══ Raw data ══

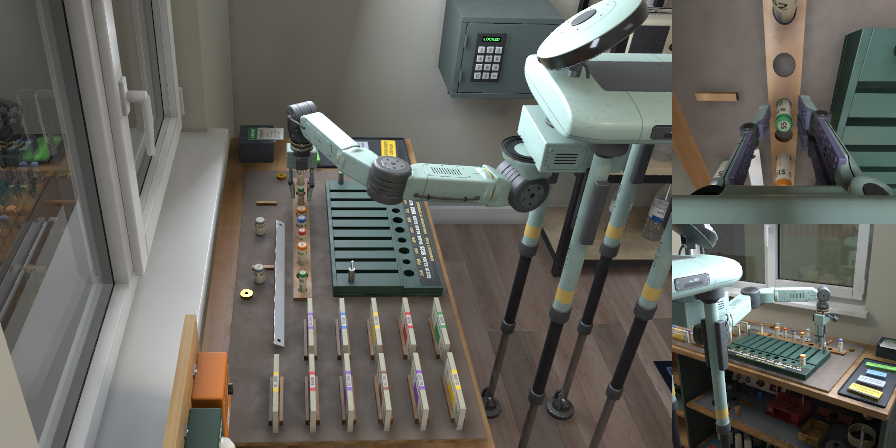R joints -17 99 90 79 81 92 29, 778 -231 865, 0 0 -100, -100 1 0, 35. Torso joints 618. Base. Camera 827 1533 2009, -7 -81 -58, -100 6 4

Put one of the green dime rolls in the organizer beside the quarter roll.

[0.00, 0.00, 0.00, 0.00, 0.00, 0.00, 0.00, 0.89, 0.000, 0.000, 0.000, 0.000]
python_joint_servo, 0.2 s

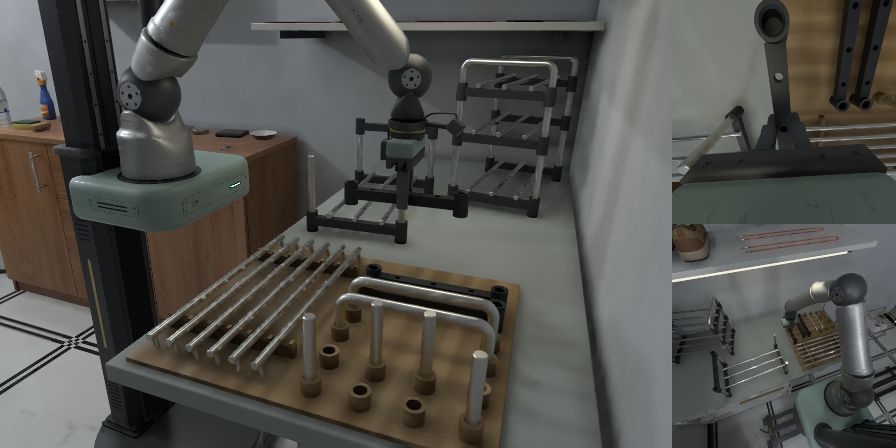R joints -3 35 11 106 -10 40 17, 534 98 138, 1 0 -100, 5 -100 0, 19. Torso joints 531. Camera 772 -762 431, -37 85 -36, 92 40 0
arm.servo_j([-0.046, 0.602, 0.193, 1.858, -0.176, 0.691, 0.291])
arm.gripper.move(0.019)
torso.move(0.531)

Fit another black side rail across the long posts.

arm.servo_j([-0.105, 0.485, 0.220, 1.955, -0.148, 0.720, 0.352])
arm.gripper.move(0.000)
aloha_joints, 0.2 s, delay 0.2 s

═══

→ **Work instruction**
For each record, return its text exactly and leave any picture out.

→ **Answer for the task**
R joints -17 99 90 79 81 92 29, 778 -231 865, 0 0 -100, -100 1 0, 35. Torso joints 618. Base. Camera 827 1533 2009, -7 -81 -58, -100 6 4

Put one of the green dime rolls in the organizer beside the quarter roll.

[0.00, 0.00, 0.00, 0.00, 0.00, 0.00, 0.00, 0.89, 0.000, 0.000, 0.000, 0.000]
python_joint_servo, 0.2 s

R joints -3 35 11 106 -10 40 17, 534 98 138, 1 0 -100, 5 -100 0, 19. Torso joints 531. Camera 772 -762 431, -37 85 -36, 92 40 0
arm.servo_j([-0.046, 0.602, 0.193, 1.858, -0.176, 0.691, 0.291])
arm.gripper.move(0.019)
torso.move(0.531)

Fit another black side rail across the long posts.

arm.servo_j([-0.105, 0.485, 0.220, 1.955, -0.148, 0.720, 0.352])
arm.gripper.move(0.000)
aloha_joints, 0.2 s, delay 0.2 s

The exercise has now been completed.